Objective-C interfaces that use id and untyped collections should be imported into Swift as taking the Any type instead of AnyObject.

Swift-evolution thread: Importing Objective-C id as Swift Any

Motivation

Objective-C's id type is currently imported into Swift as AnyObject. This is the intuitive thing to do, but creates a growing tension between idiomatic Objective-C and Swift code. One of Swift's defining features is its value types, such as String, Array, and Dictionary, which allow for efficient mutation without the hazards of accidental state sharing prevalent with mutable classes. To interoperate with Objective-C, we transparently bridge value types to matching idiomatic Cocoa classes when we know the static types of method parameters and returns. However, this doesn't help with polymorphic Objective-C interfaces, which to this day are frequently defined in terms of id. These interfaces come into Swift as AnyObject, which doesn't naturally work with value types. To keep the Swift experience using value types with Cocoa feeling idiomatic, we've papered over this impedance mismatch via various language mechanisms:

  • Bridgeable types implicitly convert to their bridged object type. This makes it convenient to use bridgeable types with polymorphic Objective-C interfaces, for example, to build a heterogeneous property list as an [AnyObject] of bridged objects (which in turn bridges to an NSArray).
  • Given a dynamically-typed object of static type AnyObject, the value can be dynamically cast back to a Swift value type using is, as?, and as!.

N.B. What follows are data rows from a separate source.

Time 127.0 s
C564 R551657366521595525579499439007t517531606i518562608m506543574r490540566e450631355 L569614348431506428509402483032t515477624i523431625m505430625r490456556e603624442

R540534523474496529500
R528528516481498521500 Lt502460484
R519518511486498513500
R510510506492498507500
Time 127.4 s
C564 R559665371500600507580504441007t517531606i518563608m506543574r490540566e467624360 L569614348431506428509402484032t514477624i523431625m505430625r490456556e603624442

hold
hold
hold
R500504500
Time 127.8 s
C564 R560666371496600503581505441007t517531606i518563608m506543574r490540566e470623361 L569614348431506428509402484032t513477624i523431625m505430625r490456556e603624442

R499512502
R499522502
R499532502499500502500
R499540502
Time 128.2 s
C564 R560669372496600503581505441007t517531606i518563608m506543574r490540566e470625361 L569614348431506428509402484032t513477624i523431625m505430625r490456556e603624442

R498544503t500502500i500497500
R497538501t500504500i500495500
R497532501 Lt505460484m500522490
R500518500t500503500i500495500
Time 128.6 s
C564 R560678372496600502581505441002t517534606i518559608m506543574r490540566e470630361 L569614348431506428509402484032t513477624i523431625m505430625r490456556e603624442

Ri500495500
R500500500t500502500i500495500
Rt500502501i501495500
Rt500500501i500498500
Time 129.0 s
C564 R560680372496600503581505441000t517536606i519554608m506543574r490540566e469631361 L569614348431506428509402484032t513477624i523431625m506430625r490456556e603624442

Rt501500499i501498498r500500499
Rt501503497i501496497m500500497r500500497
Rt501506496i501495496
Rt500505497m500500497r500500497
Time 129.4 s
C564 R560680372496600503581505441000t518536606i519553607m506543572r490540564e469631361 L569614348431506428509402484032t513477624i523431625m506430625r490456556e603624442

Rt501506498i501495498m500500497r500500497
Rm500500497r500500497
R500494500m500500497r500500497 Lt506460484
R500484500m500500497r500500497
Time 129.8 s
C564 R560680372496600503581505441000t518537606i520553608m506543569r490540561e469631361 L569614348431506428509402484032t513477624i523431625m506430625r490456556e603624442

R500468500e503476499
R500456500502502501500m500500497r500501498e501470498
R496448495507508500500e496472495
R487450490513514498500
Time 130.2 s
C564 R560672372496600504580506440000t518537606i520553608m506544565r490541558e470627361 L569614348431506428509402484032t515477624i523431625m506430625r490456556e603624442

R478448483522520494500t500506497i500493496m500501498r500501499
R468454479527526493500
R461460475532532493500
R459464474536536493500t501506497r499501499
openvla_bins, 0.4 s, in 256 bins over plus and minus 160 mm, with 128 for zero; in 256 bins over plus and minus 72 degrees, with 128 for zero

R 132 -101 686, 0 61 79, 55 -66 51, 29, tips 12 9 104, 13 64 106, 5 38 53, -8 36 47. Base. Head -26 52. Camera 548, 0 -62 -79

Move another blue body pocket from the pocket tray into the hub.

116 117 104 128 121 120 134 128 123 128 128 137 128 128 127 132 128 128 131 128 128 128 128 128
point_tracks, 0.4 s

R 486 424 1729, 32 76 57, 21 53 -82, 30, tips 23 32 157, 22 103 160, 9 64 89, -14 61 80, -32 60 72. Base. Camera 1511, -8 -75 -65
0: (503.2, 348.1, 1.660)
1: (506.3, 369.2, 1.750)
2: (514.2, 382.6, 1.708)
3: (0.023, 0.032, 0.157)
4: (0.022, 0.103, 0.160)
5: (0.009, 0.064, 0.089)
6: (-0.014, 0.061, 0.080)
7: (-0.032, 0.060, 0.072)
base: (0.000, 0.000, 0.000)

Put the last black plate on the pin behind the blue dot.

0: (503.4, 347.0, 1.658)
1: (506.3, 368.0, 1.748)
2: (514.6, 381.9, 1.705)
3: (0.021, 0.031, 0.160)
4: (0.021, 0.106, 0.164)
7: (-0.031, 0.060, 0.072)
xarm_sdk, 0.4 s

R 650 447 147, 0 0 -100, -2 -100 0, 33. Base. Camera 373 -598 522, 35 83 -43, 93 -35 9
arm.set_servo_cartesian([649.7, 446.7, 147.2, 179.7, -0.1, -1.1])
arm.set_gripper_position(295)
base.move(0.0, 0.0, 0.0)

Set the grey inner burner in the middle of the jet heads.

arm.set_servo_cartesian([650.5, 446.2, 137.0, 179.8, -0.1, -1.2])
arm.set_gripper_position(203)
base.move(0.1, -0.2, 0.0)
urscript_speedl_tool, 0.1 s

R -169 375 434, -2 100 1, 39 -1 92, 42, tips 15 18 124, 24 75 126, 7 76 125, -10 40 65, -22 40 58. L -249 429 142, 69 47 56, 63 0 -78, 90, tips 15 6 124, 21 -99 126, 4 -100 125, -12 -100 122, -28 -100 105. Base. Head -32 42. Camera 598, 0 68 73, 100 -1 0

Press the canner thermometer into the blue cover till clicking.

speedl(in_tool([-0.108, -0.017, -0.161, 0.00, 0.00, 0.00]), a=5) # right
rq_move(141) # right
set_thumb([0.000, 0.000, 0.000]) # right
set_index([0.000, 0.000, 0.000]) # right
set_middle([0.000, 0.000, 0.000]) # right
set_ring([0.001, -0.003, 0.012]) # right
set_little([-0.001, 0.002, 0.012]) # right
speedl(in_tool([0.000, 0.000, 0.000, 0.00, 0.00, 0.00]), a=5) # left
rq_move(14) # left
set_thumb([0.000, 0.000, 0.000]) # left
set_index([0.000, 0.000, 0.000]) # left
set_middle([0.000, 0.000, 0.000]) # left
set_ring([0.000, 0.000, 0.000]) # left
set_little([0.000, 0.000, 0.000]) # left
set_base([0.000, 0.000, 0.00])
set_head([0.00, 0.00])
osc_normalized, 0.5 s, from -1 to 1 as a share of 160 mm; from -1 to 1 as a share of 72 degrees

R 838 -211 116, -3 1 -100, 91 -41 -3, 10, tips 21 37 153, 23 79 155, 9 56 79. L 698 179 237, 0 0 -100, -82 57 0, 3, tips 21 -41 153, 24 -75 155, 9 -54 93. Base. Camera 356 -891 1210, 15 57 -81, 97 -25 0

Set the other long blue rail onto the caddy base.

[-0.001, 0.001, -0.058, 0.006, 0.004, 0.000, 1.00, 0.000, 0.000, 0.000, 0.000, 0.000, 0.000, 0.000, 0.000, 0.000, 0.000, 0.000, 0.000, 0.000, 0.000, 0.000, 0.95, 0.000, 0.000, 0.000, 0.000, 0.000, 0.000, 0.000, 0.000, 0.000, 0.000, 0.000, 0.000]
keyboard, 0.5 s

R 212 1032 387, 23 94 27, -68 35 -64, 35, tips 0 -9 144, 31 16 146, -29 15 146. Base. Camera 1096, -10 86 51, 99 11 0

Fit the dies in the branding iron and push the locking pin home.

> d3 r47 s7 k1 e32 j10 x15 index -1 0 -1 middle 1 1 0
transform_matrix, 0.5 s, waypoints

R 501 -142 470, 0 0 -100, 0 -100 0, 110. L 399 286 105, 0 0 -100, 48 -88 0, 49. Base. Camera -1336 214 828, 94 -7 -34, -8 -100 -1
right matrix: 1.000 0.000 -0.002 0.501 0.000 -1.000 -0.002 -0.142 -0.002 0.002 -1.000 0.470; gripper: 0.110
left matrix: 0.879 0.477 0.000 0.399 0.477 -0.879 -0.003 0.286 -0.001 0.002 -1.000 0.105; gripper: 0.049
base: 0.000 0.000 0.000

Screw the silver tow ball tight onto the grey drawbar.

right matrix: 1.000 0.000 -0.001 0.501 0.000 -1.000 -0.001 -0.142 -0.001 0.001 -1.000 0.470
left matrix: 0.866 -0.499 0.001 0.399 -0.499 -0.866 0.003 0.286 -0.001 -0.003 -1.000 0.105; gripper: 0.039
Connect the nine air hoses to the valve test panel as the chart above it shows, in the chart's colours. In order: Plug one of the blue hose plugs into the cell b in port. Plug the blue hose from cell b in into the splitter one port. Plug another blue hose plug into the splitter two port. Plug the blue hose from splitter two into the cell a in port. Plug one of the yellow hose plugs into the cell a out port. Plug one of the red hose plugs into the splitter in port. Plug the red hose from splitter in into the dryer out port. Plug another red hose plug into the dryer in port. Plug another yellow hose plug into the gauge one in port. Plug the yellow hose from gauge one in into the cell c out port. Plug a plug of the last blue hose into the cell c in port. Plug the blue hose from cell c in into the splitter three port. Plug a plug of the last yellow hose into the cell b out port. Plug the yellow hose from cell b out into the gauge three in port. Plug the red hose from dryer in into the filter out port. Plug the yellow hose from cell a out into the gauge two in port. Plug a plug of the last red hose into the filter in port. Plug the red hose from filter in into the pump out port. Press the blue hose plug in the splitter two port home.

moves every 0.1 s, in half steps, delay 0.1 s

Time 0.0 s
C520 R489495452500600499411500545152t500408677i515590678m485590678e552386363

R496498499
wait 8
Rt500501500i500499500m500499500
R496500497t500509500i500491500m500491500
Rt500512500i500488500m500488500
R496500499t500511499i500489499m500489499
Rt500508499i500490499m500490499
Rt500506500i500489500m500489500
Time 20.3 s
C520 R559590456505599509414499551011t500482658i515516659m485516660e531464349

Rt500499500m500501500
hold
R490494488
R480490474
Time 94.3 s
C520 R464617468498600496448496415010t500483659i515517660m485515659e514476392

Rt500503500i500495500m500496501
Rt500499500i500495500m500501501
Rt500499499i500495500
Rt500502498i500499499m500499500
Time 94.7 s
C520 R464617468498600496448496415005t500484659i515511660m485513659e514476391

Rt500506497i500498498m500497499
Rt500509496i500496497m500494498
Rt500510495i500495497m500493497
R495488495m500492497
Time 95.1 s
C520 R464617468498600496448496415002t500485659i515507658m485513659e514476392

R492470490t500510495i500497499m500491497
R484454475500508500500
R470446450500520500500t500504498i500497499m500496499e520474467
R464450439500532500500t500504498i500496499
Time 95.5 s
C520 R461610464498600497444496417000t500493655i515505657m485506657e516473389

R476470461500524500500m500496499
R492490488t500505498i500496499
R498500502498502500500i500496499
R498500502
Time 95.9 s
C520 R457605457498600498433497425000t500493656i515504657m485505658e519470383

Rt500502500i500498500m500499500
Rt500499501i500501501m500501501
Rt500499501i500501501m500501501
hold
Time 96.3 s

While often convenient, these features are inconsistent with the rest of the language and have in practice been a common source of problems and surprising behavior. We have popular proposals in flight to remove the special cases:

  • SE-0072 (accepted) removes the implicit conversion, requiring one to explicitly write x as NSString or x as AnyObject to use a bridgeable value as an object.
  • SE-0083 (deferred for later consideration) removes the dynamic casting behavior and overloading of as coercion, requiring one to use normal constructors to convert between value types and object types.

Meanwhile, Foundation has extensively adopted value types in Swift 3, making this a bigger problem in scope than a handful of standard library types. Swift and Foundation are also being ported to non-Apple platforms that don't ship an Objective-C runtime, and we want to provide a consistent interface to Foundation between Darwin and other platforms. This means that, even independent of Objective-C, Foundation is still forced to express abstractions in terms of AnyObject. Our current status quo pits the goal of providing a more consistent and predictable standalone language against the goal of providing a portable set of core libraries--if we chip away at the implicit bridging behavior to make the language more predictable, the parts of the standard library and Foundation that are designed to take most advantage of Swift's features become harder and less attractive to use, and the less idiomatic NS container classes need to be interacted with more frequently.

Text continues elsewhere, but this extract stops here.